Another patient not deserving of sympathy or health care.

Now often in life this sort of demand may be deserved. You may have made a catastrophic blunder of some sort, you may have bumped uglies with another man's woman, it may be due to your pinching a loaf on your neighbor's garden and the bollocking from any reasonable adult may end like this. However if it's just because you have spent the last 10 minutes helping out another human being as they are currently bed-bound and your assistance was merely for their leisure and not for any health reasons then the desire to throw such a person through the nearest window should pretty much be a legally defensible position should you go through with it.

The purveyor of this act of disrespect and the object of my abject hatred happened to be an elderly lady, recently placed in my ward, admitted due to mechanical falls and a complete bitch. Not only had I helped find her medication, adjusted her bed, found her paper and her glasses, I was subjected to her various opinions on minorities ("Don't let that f***ing black nurse near me again.") and nurses in general, she also noted my worth and standing in her eyes - "worthless piece of shit".

Now being the well-balanced, humanity-loving, Zen master that I am I immediately spent the next two hours formulating a speech to give her at the appropriate time which correctly laid out my opinion for her as well what I would do should she complain about the feelings that I would display for her. In order to do this I spent that time answering any nursing call from that bay in order to ensure I would be fully able to carry this out... not that I'm obsessive or completely unable to drop a petty grudge against a woman who thankfully should be dead within 5 years.

Finally the moment of truth arrived. Getting to her bedside I calmly inquired as to what she needed.
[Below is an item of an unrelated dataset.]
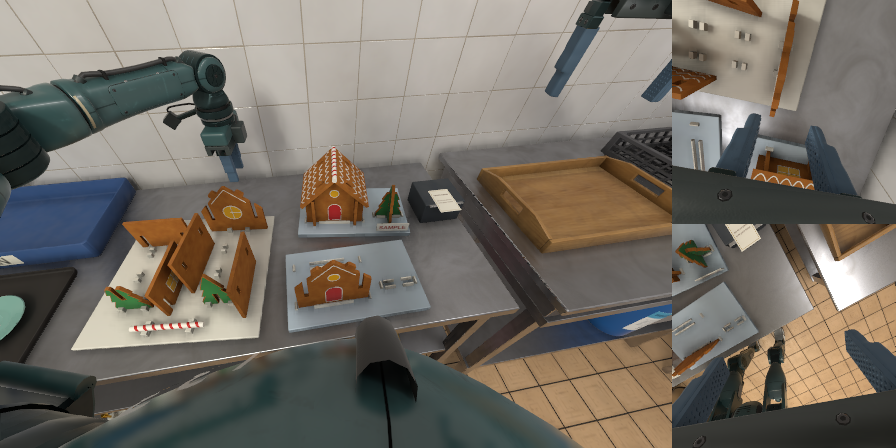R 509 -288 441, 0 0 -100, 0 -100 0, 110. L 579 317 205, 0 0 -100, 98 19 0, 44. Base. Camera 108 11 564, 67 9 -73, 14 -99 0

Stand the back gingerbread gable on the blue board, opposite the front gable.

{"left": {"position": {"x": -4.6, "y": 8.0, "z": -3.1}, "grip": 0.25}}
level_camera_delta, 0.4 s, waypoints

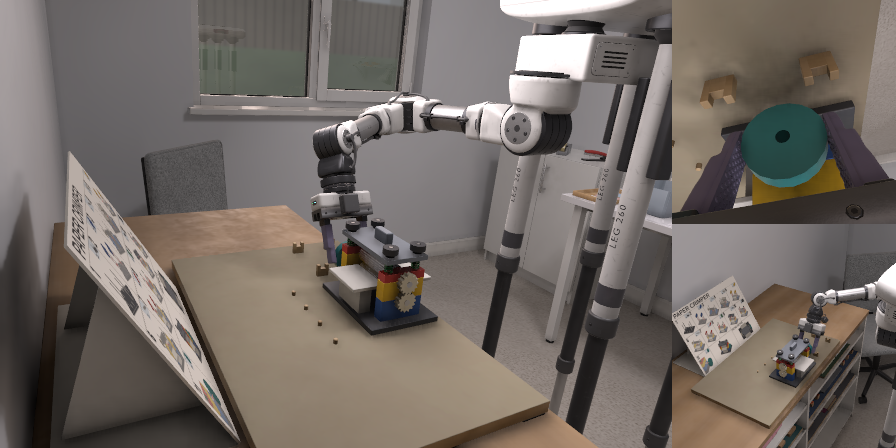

A commode she said. Now in this instance I had a choice, if I carried out my plan it would be the night staff that were about to take over who would have to deal with the fall out of me ignoring her request. But to help her out would go against every principle of justice I held and that my plan encompassed. In the end I listened to my guiding spirit, that light inside my heart, my conscience if you will: I was going to let her poop/urinate (I never found out which) herself.

And also tell her what I thought about her ensuring that others in the bay wouldn't hear:
"Hey, you told me to get lost earlier after I took the time to help you out; you've sworn at my colleagues and been a general pain in the arse. Now give me some damn respect because for now I'm going to let you crap yourself, but if you have a heart attack later I won't even bother coming in, OK cranky?'

Then dropping my voice to ensure no one could hear I: ‘and go fuck yourself bitch' followed by a loud and cheery ‘have a nice day,' walking my ass out of there as she tried to return the hatred... kind of hard when you can't get out of bed and I'm walking away though.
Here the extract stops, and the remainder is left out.